In the months leading up to the birth of her child, she suffered great emotional stress that also affected her physically and mentally. Knowing that she was kept alive only for her child to be enslaved would have been mental torture. The day she stepped onto the scaffold, she was unrecognizable to those who knew the beautiful young woman. Her hair had greyed prematurely and she looked like an old woman.

Solitude, the child of a French sailor and a Mende woman from Sierra Leone, was the result of her mother’s rape on board a slave ship to Guadeloupe. She was born in 1772.

When she was eight years old, her mother disappeared. There are several possibilities surrounding her mother’s disappearance. She could have died from malnutrition and hard work (as was the case with most enslaved people), or she was sold to another plantation, or she simply abandoned her daughter and ran away.

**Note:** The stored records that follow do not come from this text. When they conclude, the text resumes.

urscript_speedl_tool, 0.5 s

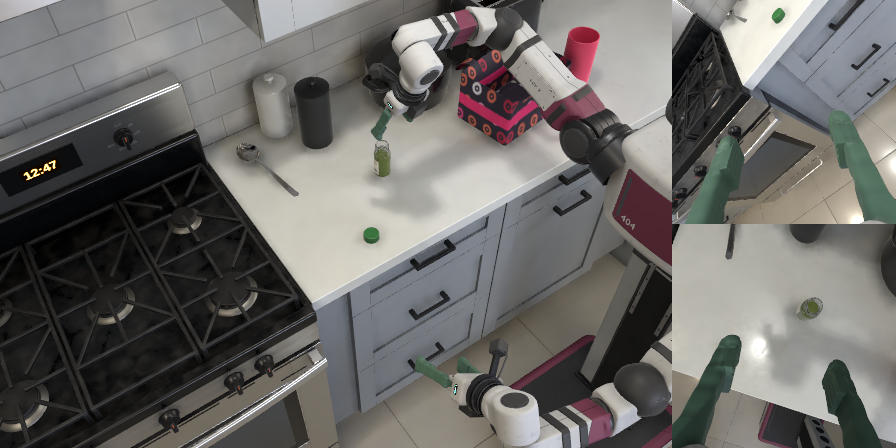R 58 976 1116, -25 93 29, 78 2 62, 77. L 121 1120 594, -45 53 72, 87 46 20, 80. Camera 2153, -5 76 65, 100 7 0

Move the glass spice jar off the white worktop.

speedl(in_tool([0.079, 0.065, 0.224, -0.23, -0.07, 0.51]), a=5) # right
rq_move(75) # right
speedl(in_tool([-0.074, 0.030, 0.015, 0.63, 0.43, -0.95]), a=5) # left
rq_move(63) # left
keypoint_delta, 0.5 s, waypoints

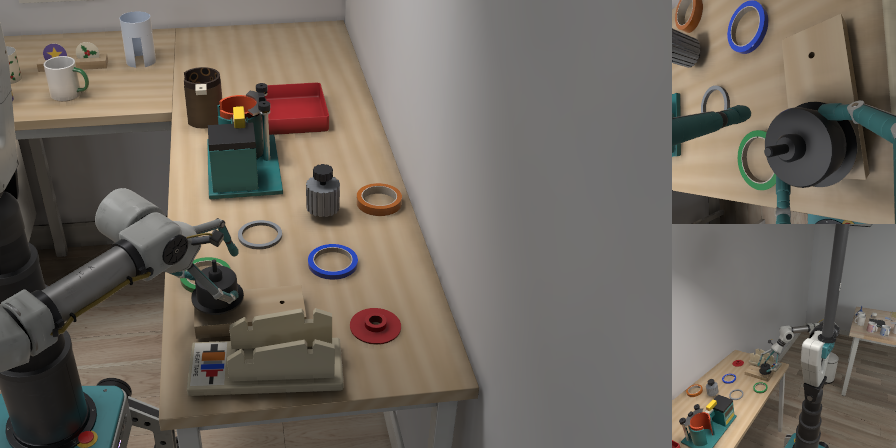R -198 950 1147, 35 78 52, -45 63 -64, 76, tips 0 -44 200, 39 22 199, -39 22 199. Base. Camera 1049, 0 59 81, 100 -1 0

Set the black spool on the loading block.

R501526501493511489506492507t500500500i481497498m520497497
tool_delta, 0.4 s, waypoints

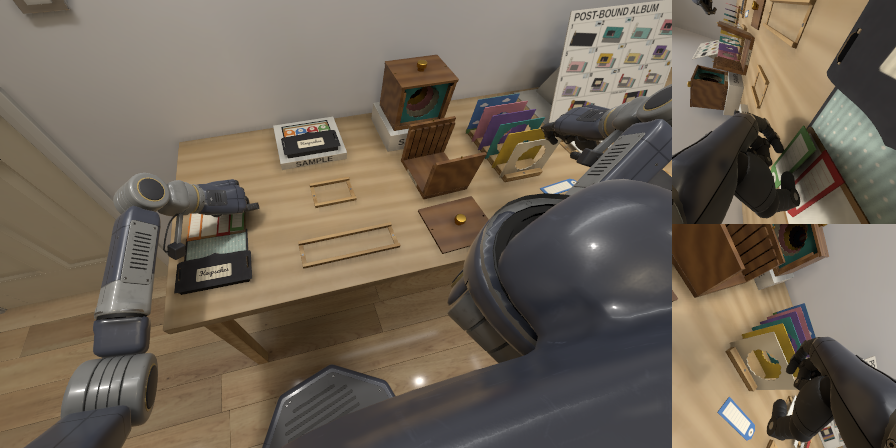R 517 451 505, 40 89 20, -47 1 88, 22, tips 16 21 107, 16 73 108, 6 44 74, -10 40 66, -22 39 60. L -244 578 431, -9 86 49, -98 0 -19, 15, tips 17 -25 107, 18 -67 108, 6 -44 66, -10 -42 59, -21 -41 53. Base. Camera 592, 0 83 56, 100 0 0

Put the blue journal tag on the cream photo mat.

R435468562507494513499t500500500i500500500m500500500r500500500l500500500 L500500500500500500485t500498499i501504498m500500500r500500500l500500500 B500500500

With the first abolition of slavery in Guadeloupe, twenty-two year old Solitude joined a community of maroons in Guava, Bassa-Terre. After its restoration eight years later, she joined the resistance movement, headed by Delgrés and others.

Enslaved women were instrumental in the resistance of the brutal and forced exploitation of their labour. While uprisings were the most dramatic forms of resistance in which they took up arms, women practiced more subtle and subversive methods of aggression towards their enslavers that on a daily basis, was more effective in resisting the system of slavery.

Upon realizing they were pregnant, many enslaved women preferred to abort their pregnancies and were able to do this with medicinal knowledge they or others possessed for the uses of plants. Others who went to full term would kill their newborn infants rather than bring a child into the system of slavery. Another method of resistance was refusing to wean a child for years as lactating mothers usually produced hormones that reduced fertility.

Some resisted enslavement by committing acts of sabotage, damaging machinery, and crops, committing arson or feigning illness. Others pretended to be mentally deficient so as not to understand but the simplest work related instructions.

Modern day Guadeloupe woman. Photo courtesy www.telegraph.co.uk

Modern day Guadeloupe woman. Photo courtesy www.telegraph.co.uk

Poisoning livestock, contaminating food by spitting in it, under-cooking it or adding too much salt were methods of resistance and many plantation owners were anxious about eating their meals in case it was poisoned.

Other forms of resistance came in the form of teaching African culture and traditions. This retention is present in African words and names in the Creole and Creolese languages of different Caribbean islands, in the folklore, in foods, in the use of plants for medicinal purposes and in spiritual and cultural beliefs.

Women ran away to be with family members or to plantations where they thought they would be treated better. They also ran away and became maroons, living in the hills or dense forest areas.

Enslaved women also killed themselves as the ultimate act of resistance.

In 1999, the Guadeloupe government erected a statue in honour of Solitude on the Boulevard of Heroes Abymes, and in 2007, the French erected another one in Hauts-de-Seine, France.